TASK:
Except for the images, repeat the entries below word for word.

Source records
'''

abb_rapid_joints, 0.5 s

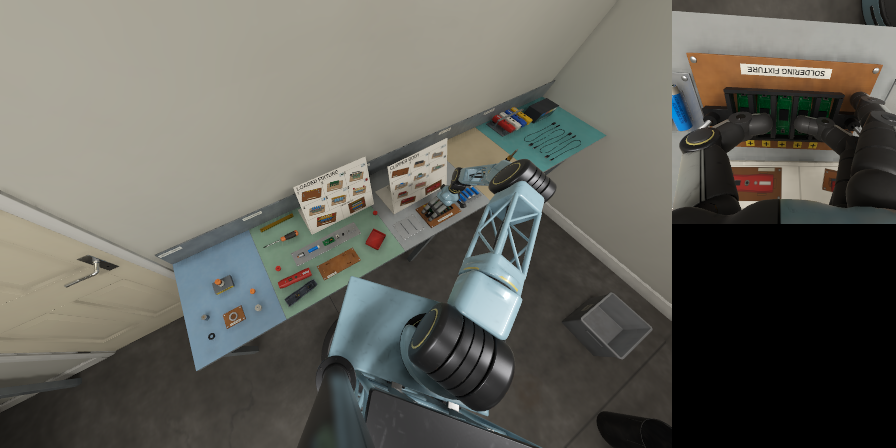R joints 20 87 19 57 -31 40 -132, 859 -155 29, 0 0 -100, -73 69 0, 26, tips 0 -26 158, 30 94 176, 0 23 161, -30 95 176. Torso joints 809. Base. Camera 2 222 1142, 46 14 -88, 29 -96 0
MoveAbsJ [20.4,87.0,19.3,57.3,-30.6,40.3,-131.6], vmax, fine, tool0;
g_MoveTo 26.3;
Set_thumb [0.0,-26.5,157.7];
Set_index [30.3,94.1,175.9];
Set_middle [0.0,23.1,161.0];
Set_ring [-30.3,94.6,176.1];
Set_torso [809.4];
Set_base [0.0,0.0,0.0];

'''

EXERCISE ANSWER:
abb_rapid_joints, 0.5 s

R joints 20 87 19 57 -31 40 -132, 859 -155 29, 0 0 -100, -73 69 0, 26, tips 0 -26 158, 30 94 176, 0 23 161, -30 95 176. Torso joints 809. Base. Camera 2 222 1142, 46 14 -88, 29 -96 0
MoveAbsJ [20.4,87.0,19.3,57.3,-30.6,40.3,-131.6], vmax, fine, tool0;
g_MoveTo 26.3;
Set_thumb [0.0,-26.5,157.7];
Set_index [30.3,94.1,175.9];
Set_middle [0.0,23.1,161.0];
Set_ring [-30.3,94.6,176.1];
Set_torso [809.4];
Set_base [0.0,0.0,0.0];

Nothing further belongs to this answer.